This brings us to the contention that the. statute authorizing the loan to decedent is invalid. Decedent hav7 ing invoked the act of Congress to procure the loan was not in position to challenge the validity of the act. DeNoma v. Murphy et al., 28 S. D. 372, 133 N. W. 703; Collins v. Siewert et al., 66 S. D. 477, 285 N. W. 518; see, also, Federal Farm Mortgage Corporation v. Hughes et al., 137 Neb. 454, 289 N. W. 866. We think there is no occasion to consider the question of constitutionality as the objecting creditors are not entitled to raise it. The general creditors are in no better position to challenge the validity of the act of Congress than was decedent though the assets of the estate are insufficient to pay all claims against it.

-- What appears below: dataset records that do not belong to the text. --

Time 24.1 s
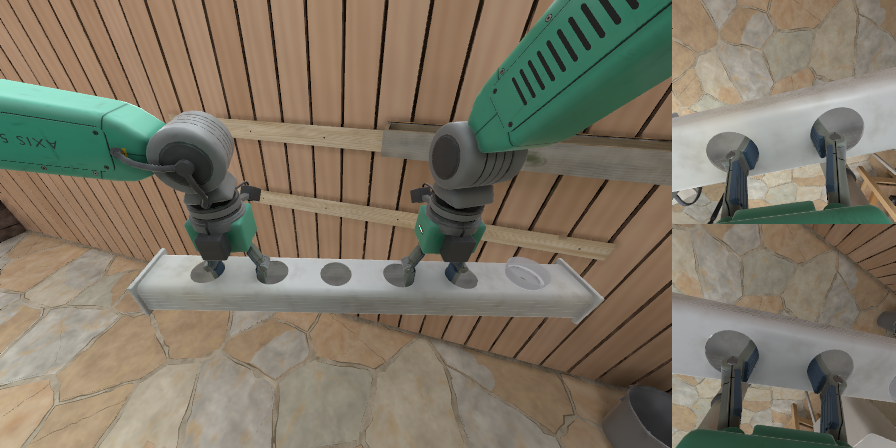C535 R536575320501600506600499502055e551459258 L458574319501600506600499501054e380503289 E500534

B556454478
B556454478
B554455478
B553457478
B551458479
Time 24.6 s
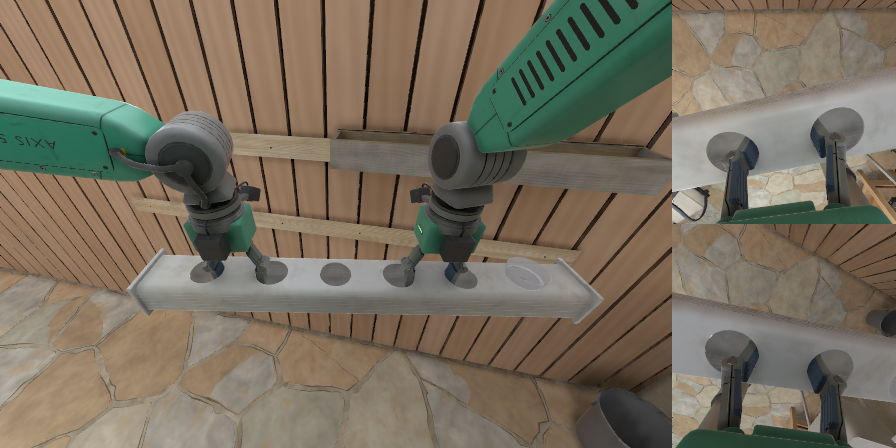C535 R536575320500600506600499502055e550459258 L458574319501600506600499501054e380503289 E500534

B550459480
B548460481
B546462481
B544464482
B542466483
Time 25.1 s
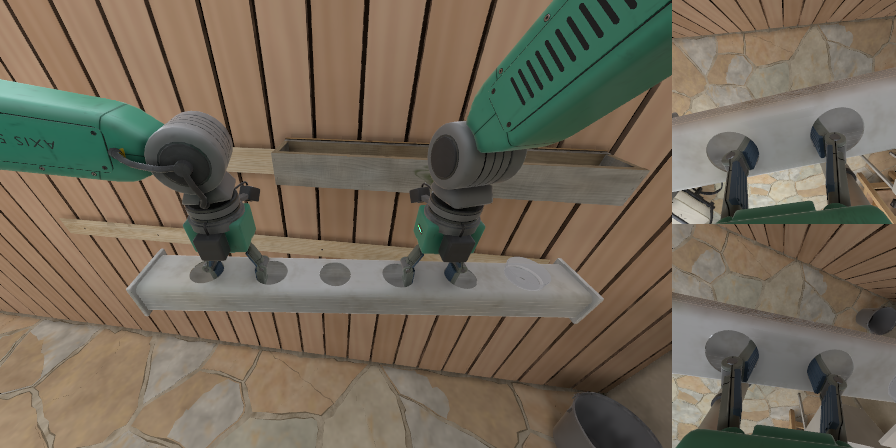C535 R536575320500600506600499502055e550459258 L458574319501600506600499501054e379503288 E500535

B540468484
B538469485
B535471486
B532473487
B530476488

Appellants concede that ordinarily a mortgagee may sue on an indebtedness without foreclosing the mortgage. But they contend that where there are secured and unsecured creditors of an insolvent debtor the secured creditor must first exhaust his security, apply the proceeds and then share with the unsecured creditors on the balance. In Finnerud’s Estate (Midland National Life Insurance Co. v. Johnson et al.), 68 S D. 146, 299 N. W. 297, 299, we *249adopted the following views with respect to devised mortgaged property: “When it is found that a decedent has executed a bond and mortgage on real property, his estate is substantially in the position of surety or guarantor respecting the mortgage obligations, and the mortgagee has a provable claim against the estate itself only if and to the extent that the security proves inadequate.” Unlike Midland National Life Insurance Co. v. Johnson et al., supra, this is not a case of real property disposed of by will,' and appellants cannot invoke the provisions of SDC 56.0227. Under this section devised mortgaged property is made the primary fund for payment of the mortgage debt unless it is otherwise provided in the will and its provisions are the basis of the holding of this court in the case cited. It does not purport to affect the rights of creditors and has no application to intestate property. We agree with the conclusion of the trial court that respondent mortgagee cannot be required to resort to its lien or to offset the value, if any, of its security and share pro rata with other creditors on the balance.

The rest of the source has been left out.